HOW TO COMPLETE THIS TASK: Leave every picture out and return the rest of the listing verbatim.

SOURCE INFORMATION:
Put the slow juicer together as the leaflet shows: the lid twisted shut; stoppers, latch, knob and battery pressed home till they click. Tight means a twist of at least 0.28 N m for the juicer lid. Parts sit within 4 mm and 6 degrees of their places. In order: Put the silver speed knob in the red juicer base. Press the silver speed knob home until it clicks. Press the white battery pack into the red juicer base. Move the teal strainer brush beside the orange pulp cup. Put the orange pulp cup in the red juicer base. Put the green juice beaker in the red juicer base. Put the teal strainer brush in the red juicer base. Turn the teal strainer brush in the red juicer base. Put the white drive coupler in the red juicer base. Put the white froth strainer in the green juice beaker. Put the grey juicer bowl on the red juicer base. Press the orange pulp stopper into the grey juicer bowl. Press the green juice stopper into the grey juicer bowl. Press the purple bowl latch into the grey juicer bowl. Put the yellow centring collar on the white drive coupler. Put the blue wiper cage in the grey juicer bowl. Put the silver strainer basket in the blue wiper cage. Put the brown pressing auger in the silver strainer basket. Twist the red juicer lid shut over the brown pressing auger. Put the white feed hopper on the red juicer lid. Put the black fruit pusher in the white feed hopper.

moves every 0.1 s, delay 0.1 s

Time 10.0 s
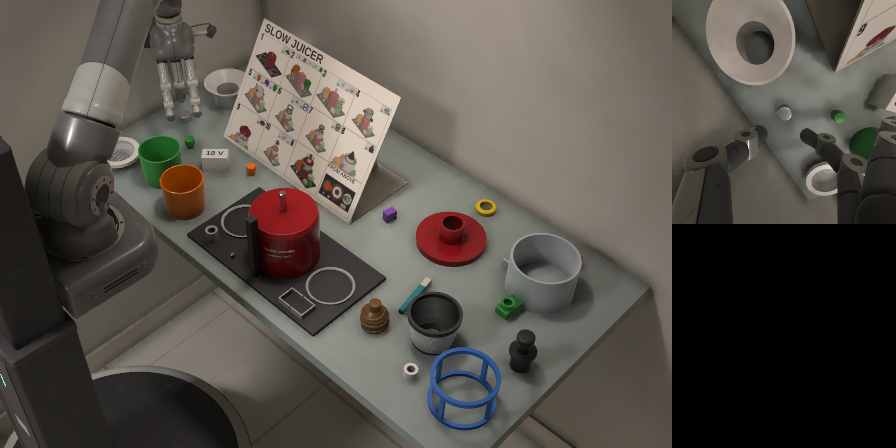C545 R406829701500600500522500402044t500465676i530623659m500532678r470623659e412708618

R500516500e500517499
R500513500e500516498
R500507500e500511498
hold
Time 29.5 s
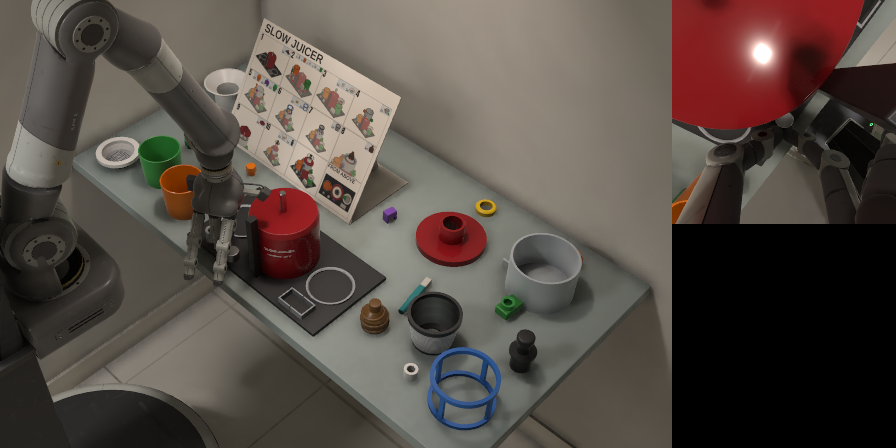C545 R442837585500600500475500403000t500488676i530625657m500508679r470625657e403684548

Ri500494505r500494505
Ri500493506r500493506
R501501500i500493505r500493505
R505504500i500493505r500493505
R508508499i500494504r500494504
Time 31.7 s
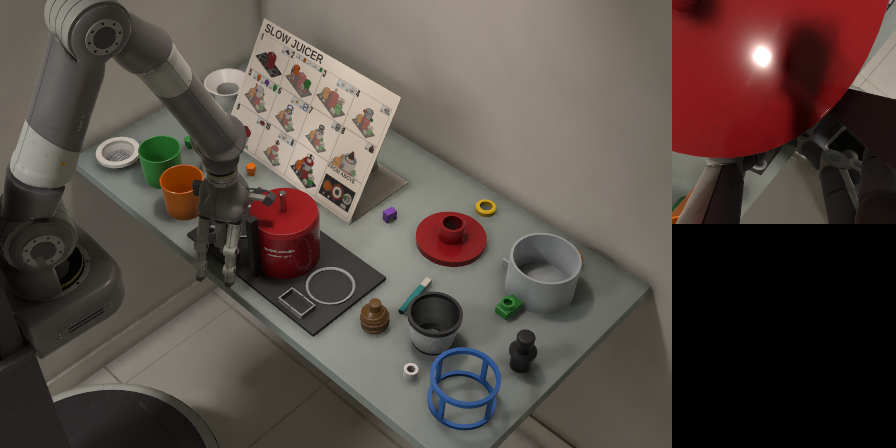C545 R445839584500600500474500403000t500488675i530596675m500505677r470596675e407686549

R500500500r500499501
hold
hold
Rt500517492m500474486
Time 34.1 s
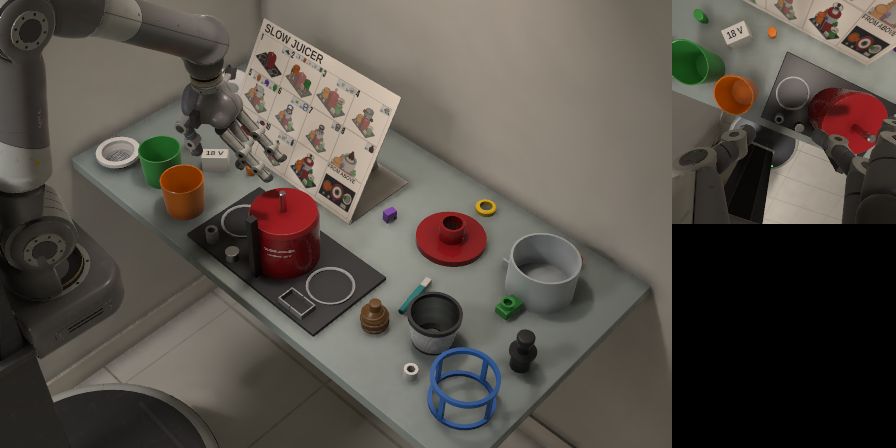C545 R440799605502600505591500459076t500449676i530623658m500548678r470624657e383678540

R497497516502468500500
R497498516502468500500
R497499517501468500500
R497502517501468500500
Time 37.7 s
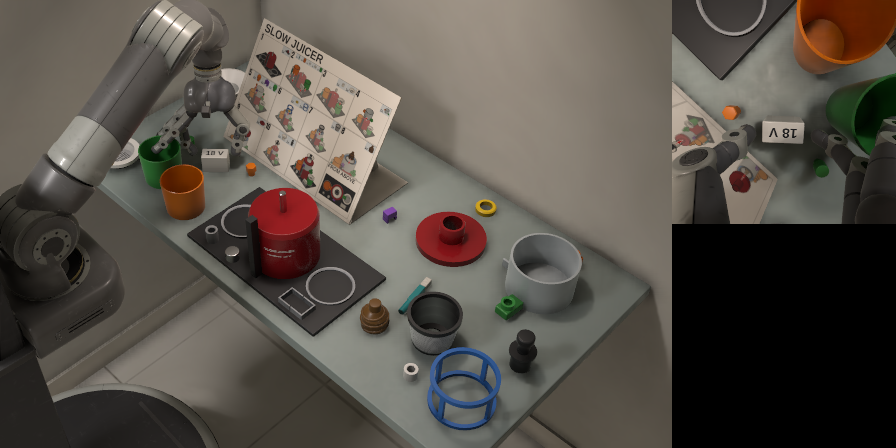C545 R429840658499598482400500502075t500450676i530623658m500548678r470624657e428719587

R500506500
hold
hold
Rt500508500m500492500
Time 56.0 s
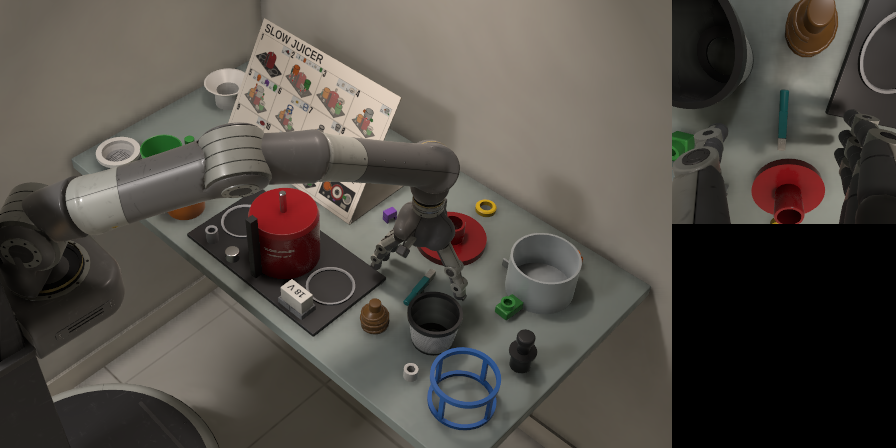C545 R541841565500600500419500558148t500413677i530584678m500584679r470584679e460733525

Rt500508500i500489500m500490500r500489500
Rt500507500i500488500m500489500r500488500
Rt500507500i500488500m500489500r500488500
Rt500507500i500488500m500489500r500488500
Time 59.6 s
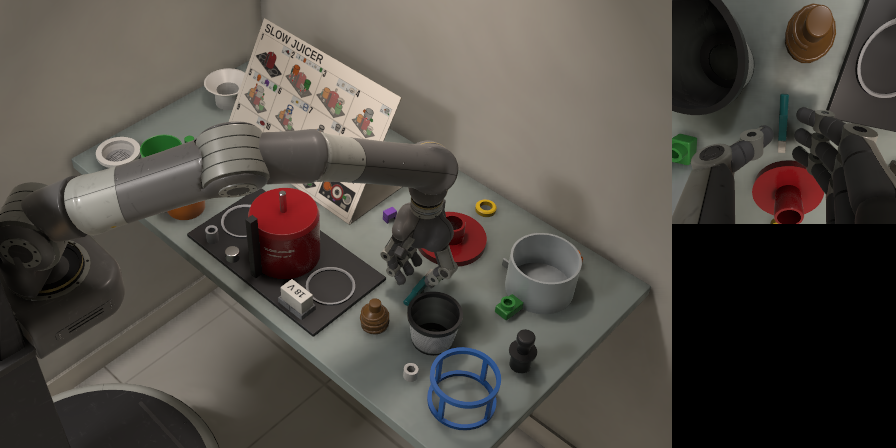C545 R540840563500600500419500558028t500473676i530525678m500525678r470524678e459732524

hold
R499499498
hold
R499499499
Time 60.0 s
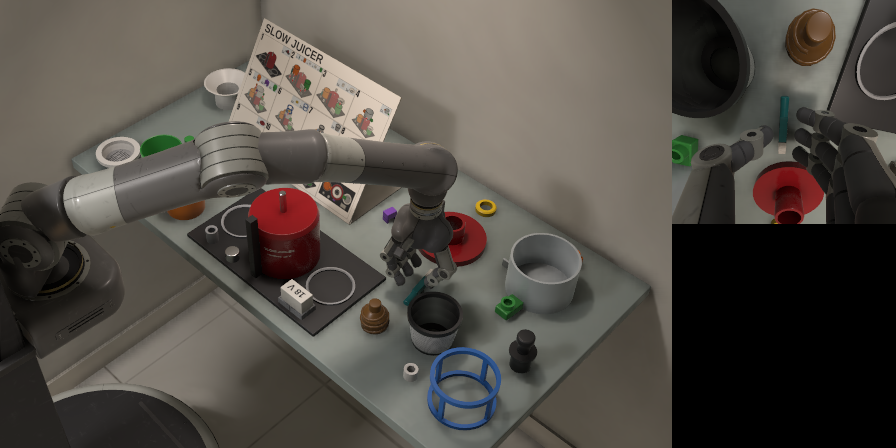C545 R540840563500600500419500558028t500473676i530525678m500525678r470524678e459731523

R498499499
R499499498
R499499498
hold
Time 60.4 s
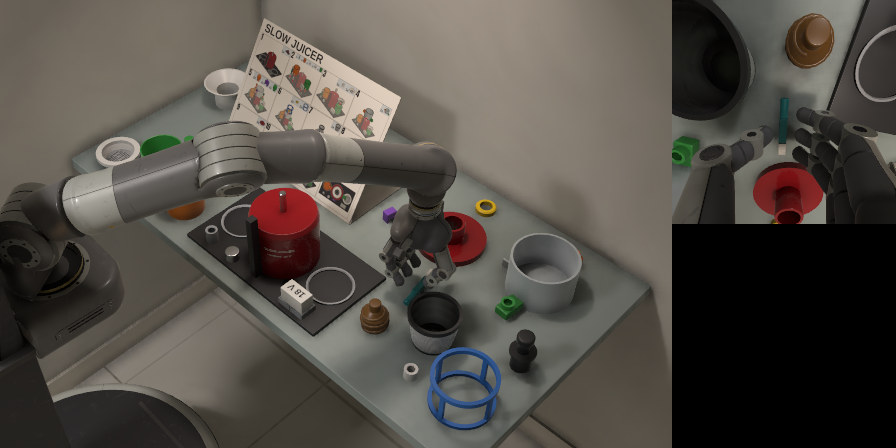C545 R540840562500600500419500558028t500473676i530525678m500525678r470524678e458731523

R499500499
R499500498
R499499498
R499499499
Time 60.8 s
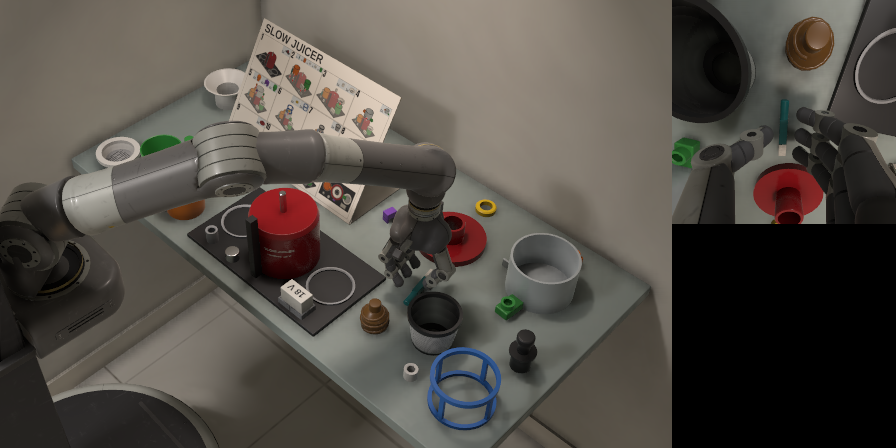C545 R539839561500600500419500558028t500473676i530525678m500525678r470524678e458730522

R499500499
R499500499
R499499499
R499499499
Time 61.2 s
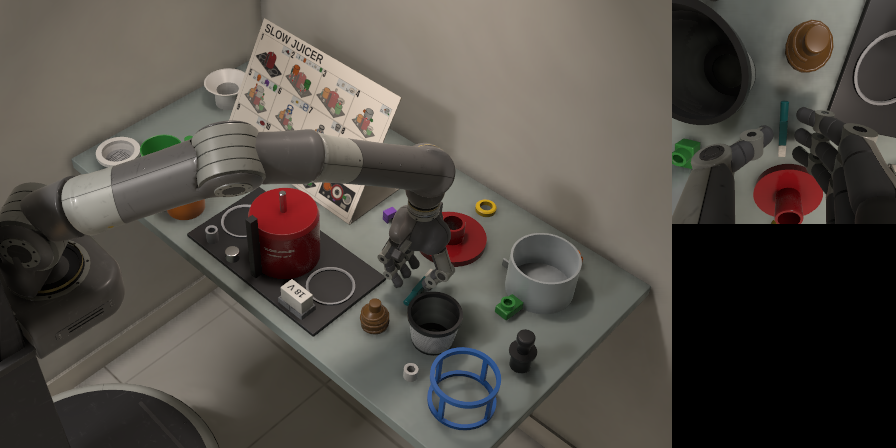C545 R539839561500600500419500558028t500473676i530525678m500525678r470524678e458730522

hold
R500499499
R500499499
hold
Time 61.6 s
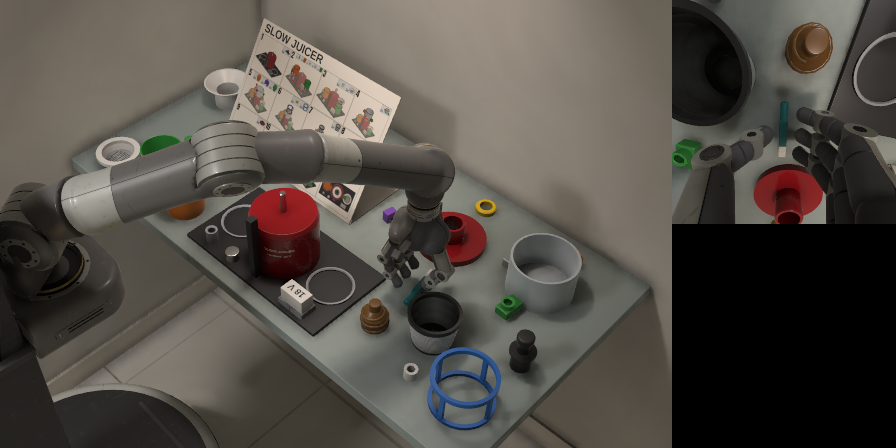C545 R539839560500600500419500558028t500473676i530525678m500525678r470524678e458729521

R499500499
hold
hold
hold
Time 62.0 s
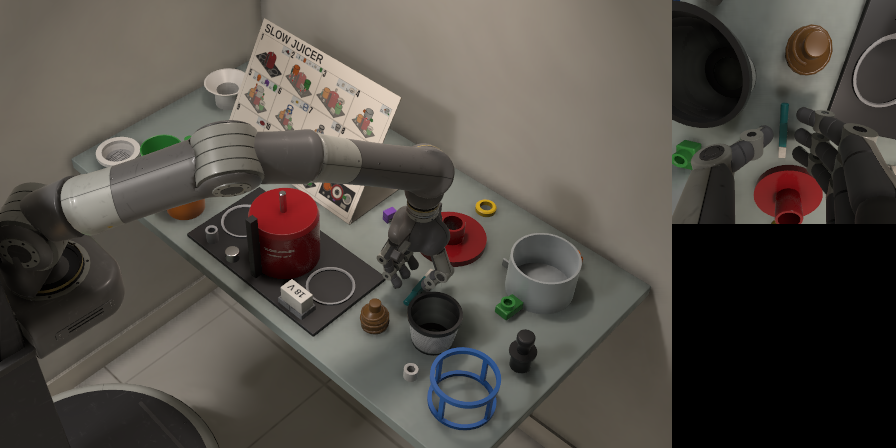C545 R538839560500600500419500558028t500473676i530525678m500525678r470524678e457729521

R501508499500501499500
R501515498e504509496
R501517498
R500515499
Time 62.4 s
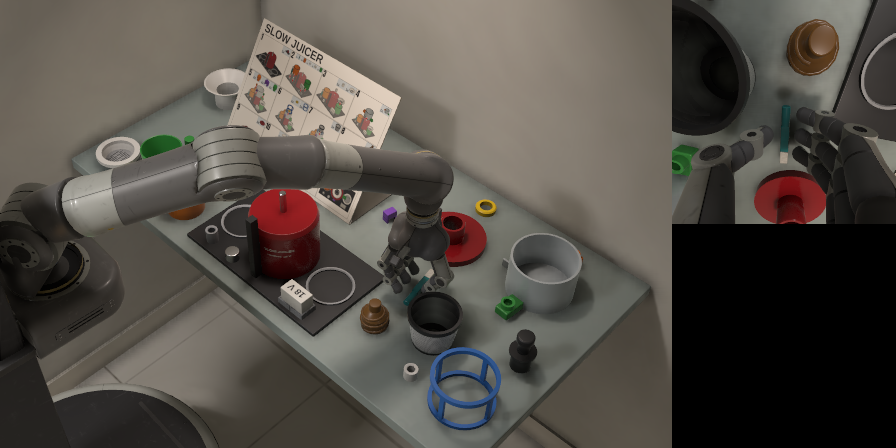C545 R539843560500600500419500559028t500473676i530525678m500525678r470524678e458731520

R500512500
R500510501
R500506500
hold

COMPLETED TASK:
Put the slow juicer together as the leaflet shows: the lid twisted shut; stoppers, latch, knob and battery pressed home till they click. Tight means a twist of at least 0.28 N m for the juicer lid. Parts sit within 4 mm and 6 degrees of their places. In order: Put the silver speed knob in the red juicer base. Press the silver speed knob home until it clicks. Press the white battery pack into the red juicer base. Move the teal strainer brush beside the orange pulp cup. Put the orange pulp cup in the red juicer base. Put the green juice beaker in the red juicer base. Put the teal strainer brush in the red juicer base. Turn the teal strainer brush in the red juicer base. Put the white drive coupler in the red juicer base. Put the white froth strainer in the green juice beaker. Put the grey juicer bowl on the red juicer base. Press the orange pulp stopper into the grey juicer bowl. Press the green juice stopper into the grey juicer bowl. Press the purple bowl latch into the grey juicer bowl. Put the yellow centring collar on the white drive coupler. Put the blue wiper cage in the grey juicer bowl. Put the silver strainer basket in the blue wiper cage. Put the brown pressing auger in the silver strainer basket. Twist the red juicer lid shut over the brown pressing auger. Put the white feed hopper on the red juicer lid. Put the black fruit pusher in the white feed hopper.

moves every 0.1 s, delay 0.1 s

Time 10.0 s
C545 R406829701500600500522500402044t500465676i530623659m500532678r470623659e412708618

R500516500e500517499
R500513500e500516498
R500507500e500511498
hold
Time 29.5 s
C545 R442837585500600500475500403000t500488676i530625657m500508679r470625657e403684548

Ri500494505r500494505
Ri500493506r500493506
R501501500i500493505r500493505
R505504500i500493505r500493505
R508508499i500494504r500494504
Time 31.7 s
C545 R445839584500600500474500403000t500488675i530596675m500505677r470596675e407686549

R500500500r500499501
hold
hold
Rt500517492m500474486
Time 34.1 s
C545 R440799605502600505591500459076t500449676i530623658m500548678r470624657e383678540

R497497516502468500500
R497498516502468500500
R497499517501468500500
R497502517501468500500
Time 37.7 s
C545 R429840658499598482400500502075t500450676i530623658m500548678r470624657e428719587

R500506500
hold
hold
Rt500508500m500492500
Time 56.0 s
C545 R541841565500600500419500558148t500413677i530584678m500584679r470584679e460733525

Rt500508500i500489500m500490500r500489500
Rt500507500i500488500m500489500r500488500
Rt500507500i500488500m500489500r500488500
Rt500507500i500488500m500489500r500488500
Time 59.6 s
C545 R540840563500600500419500558028t500473676i530525678m500525678r470524678e459732524

hold
R499499498
hold
R499499499
Time 60.0 s
C545 R540840563500600500419500558028t500473676i530525678m500525678r470524678e459731523

R498499499
R499499498
R499499498
hold
Time 60.4 s
C545 R540840562500600500419500558028t500473676i530525678m500525678r470524678e458731523

R499500499
R499500498
R499499498
R499499499
Time 60.8 s
C545 R539839561500600500419500558028t500473676i530525678m500525678r470524678e458730522

R499500499
R499500499
R499499499
R499499499
Time 61.2 s
C545 R539839561500600500419500558028t500473676i530525678m500525678r470524678e458730522

hold
R500499499
R500499499
hold
Time 61.6 s
C545 R539839560500600500419500558028t500473676i530525678m500525678r470524678e458729521

R499500499
hold
hold
hold
Time 62.0 s
C545 R538839560500600500419500558028t500473676i530525678m500525678r470524678e457729521

R501508499500501499500
R501515498e504509496
R501517498
R500515499
Time 62.4 s
C545 R539843560500600500419500559028t500473676i530525678m500525678r470524678e458731520

R500512500
R500510501
R500506500
hold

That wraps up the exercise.